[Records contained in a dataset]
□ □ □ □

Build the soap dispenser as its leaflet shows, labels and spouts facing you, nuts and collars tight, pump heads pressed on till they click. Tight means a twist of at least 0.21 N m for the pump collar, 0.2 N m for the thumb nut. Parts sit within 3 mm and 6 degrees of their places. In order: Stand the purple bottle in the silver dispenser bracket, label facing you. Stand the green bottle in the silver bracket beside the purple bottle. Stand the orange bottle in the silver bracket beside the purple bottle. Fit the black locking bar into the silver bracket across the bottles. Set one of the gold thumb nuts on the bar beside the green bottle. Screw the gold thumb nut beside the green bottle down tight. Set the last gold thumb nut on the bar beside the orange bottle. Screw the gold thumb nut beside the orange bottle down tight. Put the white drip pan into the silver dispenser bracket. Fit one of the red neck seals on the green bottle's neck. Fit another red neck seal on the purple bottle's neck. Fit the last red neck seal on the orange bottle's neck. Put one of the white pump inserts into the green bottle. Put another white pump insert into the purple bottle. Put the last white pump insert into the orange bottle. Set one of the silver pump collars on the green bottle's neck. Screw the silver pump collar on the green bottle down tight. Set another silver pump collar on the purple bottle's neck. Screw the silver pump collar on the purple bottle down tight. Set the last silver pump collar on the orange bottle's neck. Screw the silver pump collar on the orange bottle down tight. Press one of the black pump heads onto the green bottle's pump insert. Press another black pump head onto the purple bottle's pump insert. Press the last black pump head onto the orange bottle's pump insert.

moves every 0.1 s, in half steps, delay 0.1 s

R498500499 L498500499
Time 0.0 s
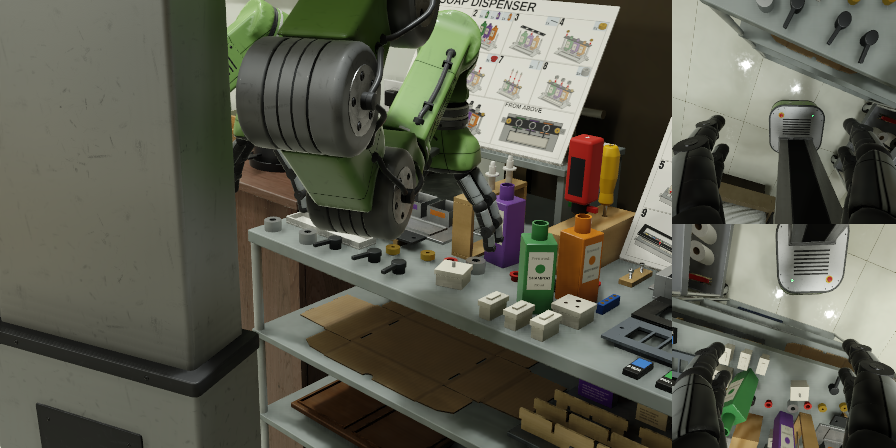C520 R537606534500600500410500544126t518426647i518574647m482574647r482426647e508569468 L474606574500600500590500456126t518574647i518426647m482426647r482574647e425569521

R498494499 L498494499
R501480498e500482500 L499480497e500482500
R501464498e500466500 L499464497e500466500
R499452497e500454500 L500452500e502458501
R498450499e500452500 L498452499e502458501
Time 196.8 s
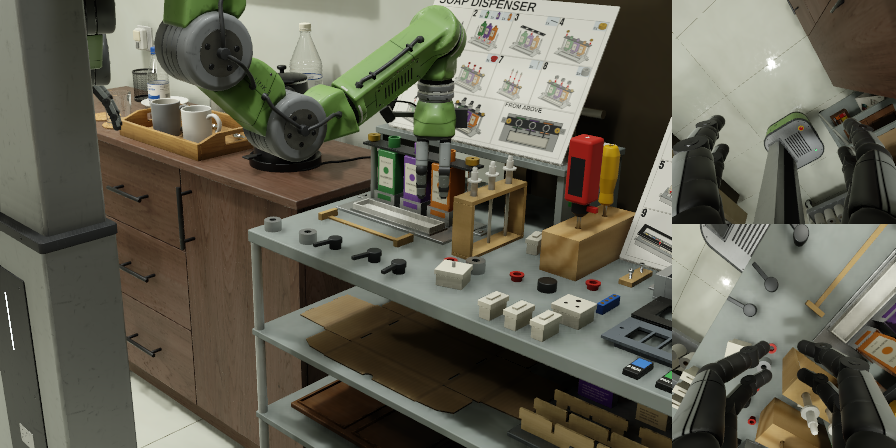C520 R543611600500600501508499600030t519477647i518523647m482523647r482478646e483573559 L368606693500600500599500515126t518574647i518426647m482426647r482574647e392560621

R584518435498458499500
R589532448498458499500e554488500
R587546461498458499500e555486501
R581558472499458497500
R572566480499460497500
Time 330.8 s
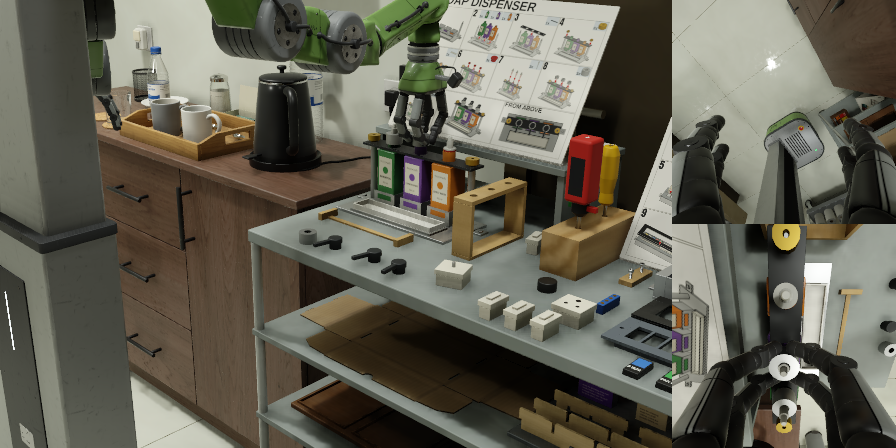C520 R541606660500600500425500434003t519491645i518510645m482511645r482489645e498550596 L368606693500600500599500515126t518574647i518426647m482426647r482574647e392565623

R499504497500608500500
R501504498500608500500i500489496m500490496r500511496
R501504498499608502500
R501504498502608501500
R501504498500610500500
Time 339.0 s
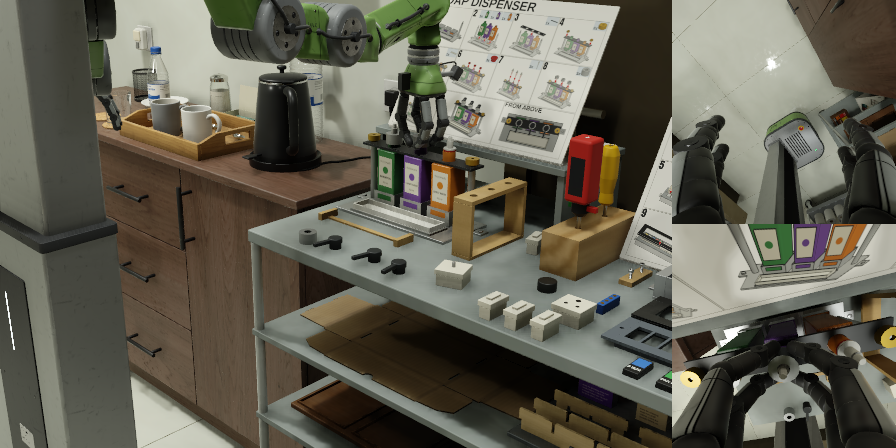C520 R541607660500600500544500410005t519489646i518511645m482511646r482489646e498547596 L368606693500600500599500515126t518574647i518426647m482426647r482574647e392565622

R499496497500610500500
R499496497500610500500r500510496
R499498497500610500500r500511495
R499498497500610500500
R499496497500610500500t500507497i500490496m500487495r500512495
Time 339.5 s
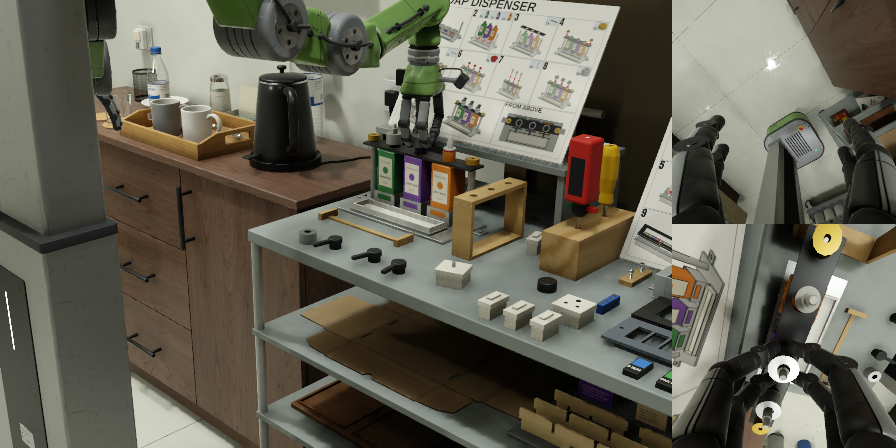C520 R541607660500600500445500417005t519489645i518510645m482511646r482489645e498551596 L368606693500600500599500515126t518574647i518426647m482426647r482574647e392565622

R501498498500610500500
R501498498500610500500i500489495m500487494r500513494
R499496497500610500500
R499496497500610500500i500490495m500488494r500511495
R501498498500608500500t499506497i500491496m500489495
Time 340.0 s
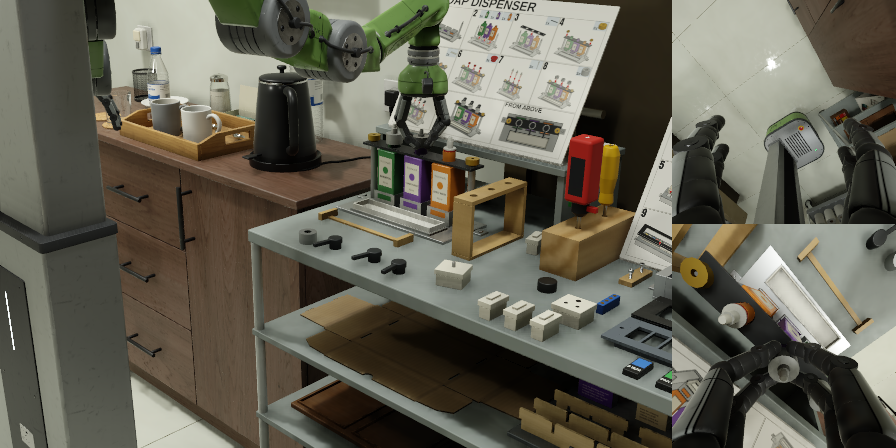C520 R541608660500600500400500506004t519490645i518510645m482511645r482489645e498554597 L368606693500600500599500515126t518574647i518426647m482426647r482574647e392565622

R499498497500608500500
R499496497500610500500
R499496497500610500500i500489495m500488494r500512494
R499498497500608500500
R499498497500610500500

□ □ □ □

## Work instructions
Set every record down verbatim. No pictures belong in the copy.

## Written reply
Build the soap dispenser as its leaflet shows, labels and spouts facing you, nuts and collars tight, pump heads pressed on till they click. Tight means a twist of at least 0.21 N m for the pump collar, 0.2 N m for the thumb nut. Parts sit within 3 mm and 6 degrees of their places. In order: Stand the purple bottle in the silver dispenser bracket, label facing you. Stand the green bottle in the silver bracket beside the purple bottle. Stand the orange bottle in the silver bracket beside the purple bottle. Fit the black locking bar into the silver bracket across the bottles. Set one of the gold thumb nuts on the bar beside the green bottle. Screw the gold thumb nut beside the green bottle down tight. Set the last gold thumb nut on the bar beside the orange bottle. Screw the gold thumb nut beside the orange bottle down tight. Put the white drip pan into the silver dispenser bracket. Fit one of the red neck seals on the green bottle's neck. Fit another red neck seal on the purple bottle's neck. Fit the last red neck seal on the orange bottle's neck. Put one of the white pump inserts into the green bottle. Put another white pump insert into the purple bottle. Put the last white pump insert into the orange bottle. Set one of the silver pump collars on the green bottle's neck. Screw the silver pump collar on the green bottle down tight. Set another silver pump collar on the purple bottle's neck. Screw the silver pump collar on the purple bottle down tight. Set the last silver pump collar on the orange bottle's neck. Screw the silver pump collar on the orange bottle down tight. Press one of the black pump heads onto the green bottle's pump insert. Press another black pump head onto the purple bottle's pump insert. Press the last black pump head onto the orange bottle's pump insert.

moves every 0.1 s, in half steps, delay 0.1 s

R498500499 L498500499
Time 0.0 s
C520 R537606534500600500410500544126t518426647i518574647m482574647r482426647e508569468 L474606574500600500590500456126t518574647i518426647m482426647r482574647e425569521

R498494499 L498494499
R501480498e500482500 L499480497e500482500
R501464498e500466500 L499464497e500466500
R499452497e500454500 L500452500e502458501
R498450499e500452500 L498452499e502458501
Time 196.8 s
C520 R543611600500600501508499600030t519477647i518523647m482523647r482478646e483573559 L368606693500600500599500515126t518574647i518426647m482426647r482574647e392560621

R584518435498458499500
R589532448498458499500e554488500
R587546461498458499500e555486501
R581558472499458497500
R572566480499460497500
Time 330.8 s
C520 R541606660500600500425500434003t519491645i518510645m482511645r482489645e498550596 L368606693500600500599500515126t518574647i518426647m482426647r482574647e392565623

R499504497500608500500
R501504498500608500500i500489496m500490496r500511496
R501504498499608502500
R501504498502608501500
R501504498500610500500
Time 339.0 s
C520 R541607660500600500544500410005t519489646i518511645m482511646r482489646e498547596 L368606693500600500599500515126t518574647i518426647m482426647r482574647e392565622

R499496497500610500500
R499496497500610500500r500510496
R499498497500610500500r500511495
R499498497500610500500
R499496497500610500500t500507497i500490496m500487495r500512495
Time 339.5 s
C520 R541607660500600500445500417005t519489645i518510645m482511646r482489645e498551596 L368606693500600500599500515126t518574647i518426647m482426647r482574647e392565622

R501498498500610500500
R501498498500610500500i500489495m500487494r500513494
R499496497500610500500
R499496497500610500500i500490495m500488494r500511495
R501498498500608500500t499506497i500491496m500489495
Time 340.0 s
C520 R541608660500600500400500506004t519490645i518510645m482511645r482489645e498554597 L368606693500600500599500515126t518574647i518426647m482426647r482574647e392565622

R499498497500608500500
R499496497500610500500
R499496497500610500500i500489495m500488494r500512494
R499498497500608500500
R499498497500610500500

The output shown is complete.